见沈沐仍未清醒,呼延律伸出手,稳稳地握住他冰冷颤抖的手,掌心传来的温度坚定而温暖。沈沐。他的声音带着一种让人安心的力量,你安全了,这里没有别人,只有我。
陷入噩梦的沈沐仿佛抓住了浮木,反手紧紧攥住了他的手指,急促的呼吸慢慢平缓,紧绷的身体一点点松懈下来,终于睁开了湿漉漉的眼睛,眼神里还残留着未散的惊惧。
呼延律没有松开手,任由他抓着,另一只手极轻地拍了拍他的臂膀,像安抚受惊的同伴。别怕,他重复着,声音很轻柔,看着我,我在这里,会一直在。,他在心里默默发誓:从今往后,只要我在,绝不让任何人、任何事,再让你露出这般惊恐无助的神情。你的噩梦,由我来驱散。
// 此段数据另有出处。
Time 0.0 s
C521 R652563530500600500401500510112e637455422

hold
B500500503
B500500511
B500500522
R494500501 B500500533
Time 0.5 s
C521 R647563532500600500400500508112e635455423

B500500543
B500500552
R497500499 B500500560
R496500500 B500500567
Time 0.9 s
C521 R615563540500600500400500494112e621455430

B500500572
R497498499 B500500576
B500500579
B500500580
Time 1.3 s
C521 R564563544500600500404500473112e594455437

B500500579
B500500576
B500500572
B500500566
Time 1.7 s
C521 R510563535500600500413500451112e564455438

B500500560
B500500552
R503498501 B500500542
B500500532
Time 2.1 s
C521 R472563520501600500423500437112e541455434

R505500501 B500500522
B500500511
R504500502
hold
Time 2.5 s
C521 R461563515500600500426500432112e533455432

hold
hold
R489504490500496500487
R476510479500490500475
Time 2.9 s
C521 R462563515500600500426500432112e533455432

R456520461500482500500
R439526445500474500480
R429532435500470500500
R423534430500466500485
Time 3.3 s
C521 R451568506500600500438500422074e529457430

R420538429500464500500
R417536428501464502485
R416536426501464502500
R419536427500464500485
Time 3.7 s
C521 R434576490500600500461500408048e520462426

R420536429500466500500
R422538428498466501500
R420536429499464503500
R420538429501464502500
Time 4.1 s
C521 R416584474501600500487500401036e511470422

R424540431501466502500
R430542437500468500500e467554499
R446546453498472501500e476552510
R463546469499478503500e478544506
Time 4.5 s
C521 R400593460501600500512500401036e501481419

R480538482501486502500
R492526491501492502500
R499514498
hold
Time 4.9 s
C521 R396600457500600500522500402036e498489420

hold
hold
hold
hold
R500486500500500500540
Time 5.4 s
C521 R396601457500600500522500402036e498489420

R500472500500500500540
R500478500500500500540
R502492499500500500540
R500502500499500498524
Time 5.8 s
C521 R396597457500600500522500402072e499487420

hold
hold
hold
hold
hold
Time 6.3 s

沈沐抬起眼,对上他映着火光的、无比认真的琥珀色眼眸。
呼延律看着他渐渐清明的眼神,才稍稍放松了力道,但依旧维持着这个支撑的姿态。
他靠近了些,用只有两人能听清的声音,低缓地说:再坚持一下,等我们到了草原,一切都好了。那时正是春天,草场像无边无际的绿毯,你可以躺在上面,看鹰在天上盘旋,自由自在。晚上,篝火会把每个人的脸都照得发亮,没有宫墙,没有枷锁,你可以大口喝酒,安心入睡。
他的话语描绘出一幅宁静而充满生机的未来图景,像一盏微灯,照亮了沈沐心中沉寂的角落。
我会在你身边,呼延律看着他,保证道,每一个字都带着力量,直到你亲眼看到那片草原,得到你应有的安宁。所以,别怕前路,信我。
沈沐听着他笃定的承诺,感受着手臂和掌心传来的稳定支撑,长久以来积压在心底的寒意,似乎真的要被驱散了一些。他没有说话,只是极轻地点了下头,紧攥着的手指稍稍松开了力道。
呼延律就保持着半跪的姿势,在跳跃的火光映照下,静静地看了他许久,才默默退回原位,继续他的守护。